On-policy self-distillation pulls a student toward a copy of itself conditioned on privileged context — a verified solution or environment feedback. On math reasoning the gains are inconsistent: the privileged context turns the teacher into an oracle that is confident on tokens already implied by the answer (structural connectives, verifiable claims) and unsure on the deliberation tokensWait, Let, Maybe — that drive multi-step search.
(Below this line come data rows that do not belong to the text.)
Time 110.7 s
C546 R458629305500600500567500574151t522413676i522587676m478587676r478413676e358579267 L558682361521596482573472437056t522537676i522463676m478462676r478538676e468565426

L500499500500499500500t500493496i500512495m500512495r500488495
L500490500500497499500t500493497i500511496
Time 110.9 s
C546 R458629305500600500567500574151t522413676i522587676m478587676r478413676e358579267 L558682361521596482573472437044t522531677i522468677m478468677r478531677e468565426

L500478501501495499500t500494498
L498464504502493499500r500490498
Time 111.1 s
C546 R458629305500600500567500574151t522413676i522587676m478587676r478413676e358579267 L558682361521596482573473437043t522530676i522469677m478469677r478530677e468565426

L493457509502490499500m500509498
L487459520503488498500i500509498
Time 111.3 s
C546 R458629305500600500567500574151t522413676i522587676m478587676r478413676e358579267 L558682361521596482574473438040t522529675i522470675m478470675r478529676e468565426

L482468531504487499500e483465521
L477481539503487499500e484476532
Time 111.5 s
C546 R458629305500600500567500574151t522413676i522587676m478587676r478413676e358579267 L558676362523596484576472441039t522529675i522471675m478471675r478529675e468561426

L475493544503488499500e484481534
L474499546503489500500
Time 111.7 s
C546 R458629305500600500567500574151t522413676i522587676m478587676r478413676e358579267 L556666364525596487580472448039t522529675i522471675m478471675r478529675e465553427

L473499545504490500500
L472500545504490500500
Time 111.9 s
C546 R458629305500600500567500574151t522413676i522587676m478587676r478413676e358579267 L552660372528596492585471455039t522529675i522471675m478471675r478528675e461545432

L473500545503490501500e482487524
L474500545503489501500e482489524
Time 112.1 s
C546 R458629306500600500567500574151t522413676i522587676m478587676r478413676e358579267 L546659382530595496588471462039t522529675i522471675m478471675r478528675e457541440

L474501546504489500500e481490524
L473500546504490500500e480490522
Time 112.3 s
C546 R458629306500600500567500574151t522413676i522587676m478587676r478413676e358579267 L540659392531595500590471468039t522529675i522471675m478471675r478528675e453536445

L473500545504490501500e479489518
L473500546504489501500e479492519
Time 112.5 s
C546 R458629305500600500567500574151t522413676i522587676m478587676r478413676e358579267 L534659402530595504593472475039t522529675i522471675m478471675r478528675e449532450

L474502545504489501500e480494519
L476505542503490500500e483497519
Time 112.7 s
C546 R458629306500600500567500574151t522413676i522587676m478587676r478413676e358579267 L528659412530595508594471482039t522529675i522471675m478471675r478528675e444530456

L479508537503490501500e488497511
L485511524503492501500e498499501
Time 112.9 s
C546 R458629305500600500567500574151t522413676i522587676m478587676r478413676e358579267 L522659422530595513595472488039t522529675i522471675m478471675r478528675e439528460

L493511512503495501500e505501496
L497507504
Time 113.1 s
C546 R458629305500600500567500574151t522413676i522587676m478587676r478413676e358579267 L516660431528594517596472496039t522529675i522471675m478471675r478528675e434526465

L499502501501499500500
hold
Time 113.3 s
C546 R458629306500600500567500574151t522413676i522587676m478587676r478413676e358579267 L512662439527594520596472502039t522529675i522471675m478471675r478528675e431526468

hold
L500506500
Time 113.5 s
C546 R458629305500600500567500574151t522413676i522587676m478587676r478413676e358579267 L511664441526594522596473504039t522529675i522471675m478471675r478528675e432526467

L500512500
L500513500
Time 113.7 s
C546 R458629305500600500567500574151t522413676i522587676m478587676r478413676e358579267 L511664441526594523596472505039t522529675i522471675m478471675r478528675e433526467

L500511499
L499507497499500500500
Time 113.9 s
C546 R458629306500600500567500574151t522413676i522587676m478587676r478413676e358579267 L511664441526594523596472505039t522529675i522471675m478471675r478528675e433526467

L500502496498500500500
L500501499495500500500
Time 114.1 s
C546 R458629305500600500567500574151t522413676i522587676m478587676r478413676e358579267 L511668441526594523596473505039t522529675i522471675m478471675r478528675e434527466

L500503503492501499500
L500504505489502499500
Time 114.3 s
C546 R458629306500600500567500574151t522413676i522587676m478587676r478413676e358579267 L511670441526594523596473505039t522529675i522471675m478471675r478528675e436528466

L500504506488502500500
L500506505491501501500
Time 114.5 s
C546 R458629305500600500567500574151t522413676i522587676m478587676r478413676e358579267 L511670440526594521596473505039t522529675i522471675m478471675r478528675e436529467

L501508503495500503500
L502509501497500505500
Standard self-distillation descends a divergence from this oracle, reinforcing template tokens and weakening the deliberation tokens that actually do the work.

AntiSD inverts the direction: it ascends a bounded Jensen–Shannon divergence between student and teacher rather than descending it, with an entropy-triggered gate that disables the term once the teacher's per-token entropy collapses. The pointwise mutual information characterization in the paper gives a per-step account of why this works.

 

An oracle-conditioned teacher biases the student toward a single root; reversing the signal preserves deliberation and recovers the rest. (Right) Qwen3-8B on HMMT 2025: AntiSD reaches GRPO's peak in ~1/5 the steps and ends +15,pp higher; default self-distillation underperforms GRPO.

 

Per-token signal $u_t = t_t - s_t$ on Qwen3-4B-IT-2507 at AIME 2025. (Left) Single-rollout trace. (Right) $(\pi_S, \pi_T)$ heatmap. Blue marks deliberation tokens ($u_t \ll 0$); red marks shortcut tokens ($u_t \gg 0$).

📊 Main Results

Across five language models from 4B to 30B parameters on math reasoning benchmarks (AIME 2024 / 2025, HMMT 2025, BeyondAIME), AntiSD reaches the GRPO baseline's accuracy in 2 to 10× fewer training steps and improves final accuracy by up to 11.5 points.

Training dynamics on three models (rows) along six axes (columns). Faded traces are raw values; bold traces are 20-step rolling means. AntiSD remains in a stable middle band on all three models, while default SD's teacher and actor entropy collapse (Qwen3-4B-IT-2507) or inflate (Olmo3-7B-IT) — the bidirectional failure mode that the sign reversal addresses.

HMMT 2025 pass@k at each row's peak-mean snapshot. AntiSD's lead over GRPO is sustained across k — the gain reflects expanded coverage, not just variance reduction.

🚀 Getting Started

The core AntiSD loss kernel is in verl/workers/actor/dp_actor.py (the grpo_ca branch). Training scripts are under recipe/antisd/run/, organized as run/<model>/<method>.sh.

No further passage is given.